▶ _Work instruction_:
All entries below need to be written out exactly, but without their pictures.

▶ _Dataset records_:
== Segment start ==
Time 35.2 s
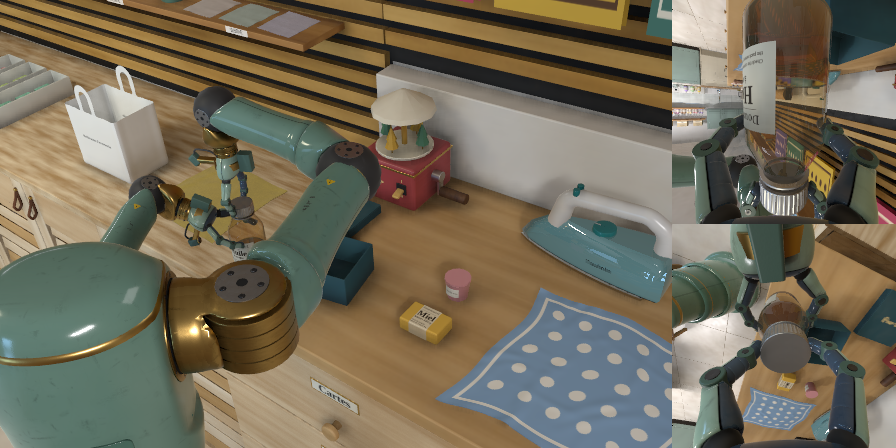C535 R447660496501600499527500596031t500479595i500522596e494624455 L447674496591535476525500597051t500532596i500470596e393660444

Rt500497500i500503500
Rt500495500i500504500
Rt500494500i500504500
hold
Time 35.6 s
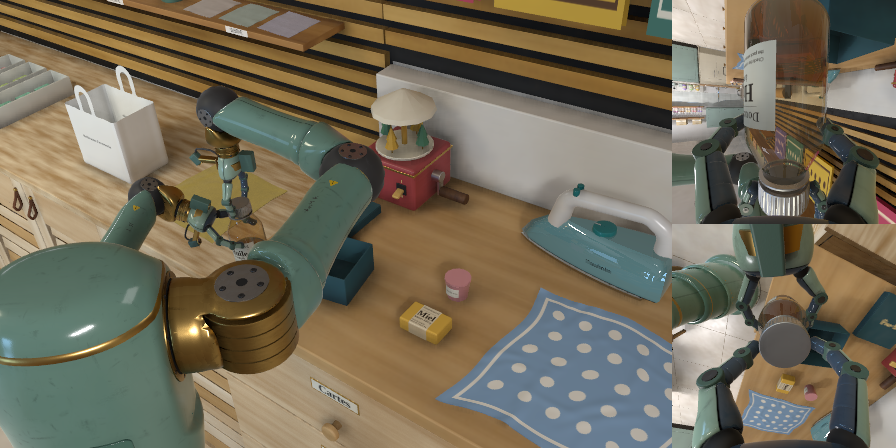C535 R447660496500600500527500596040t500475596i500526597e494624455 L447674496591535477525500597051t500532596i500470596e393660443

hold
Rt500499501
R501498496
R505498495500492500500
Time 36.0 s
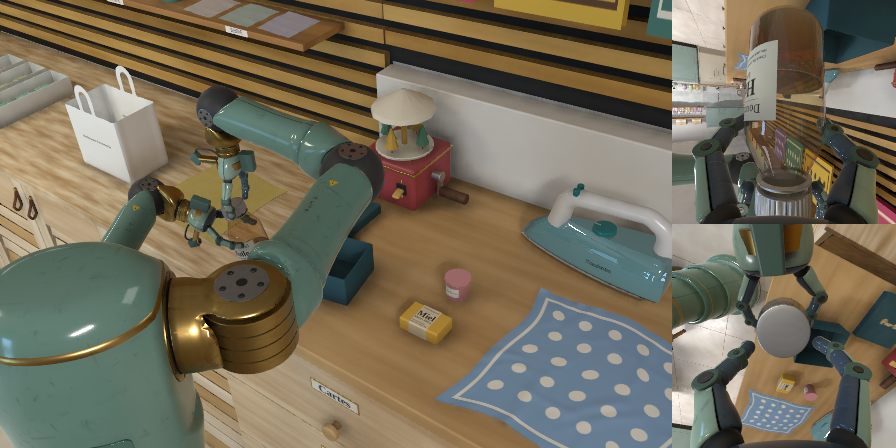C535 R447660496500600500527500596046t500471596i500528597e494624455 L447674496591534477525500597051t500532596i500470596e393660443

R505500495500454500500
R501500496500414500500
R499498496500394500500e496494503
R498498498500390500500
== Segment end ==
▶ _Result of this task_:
Time 35.2 s
C535 R447660496501600499527500596031t500479595i500522596e494624455 L447674496591535476525500597051t500532596i500470596e393660444

Rt500497500i500503500
Rt500495500i500504500
Rt500494500i500504500
hold
Time 35.6 s
C535 R447660496500600500527500596040t500475596i500526597e494624455 L447674496591535477525500597051t500532596i500470596e393660443

hold
Rt500499501
R501498496
R505498495500492500500
Time 36.0 s
C535 R447660496500600500527500596046t500471596i500528597e494624455 L447674496591534477525500597051t500532596i500470596e393660443

R505500495500454500500
R501500496500414500500
R499498496500394500500e496494503
R498498498500390500500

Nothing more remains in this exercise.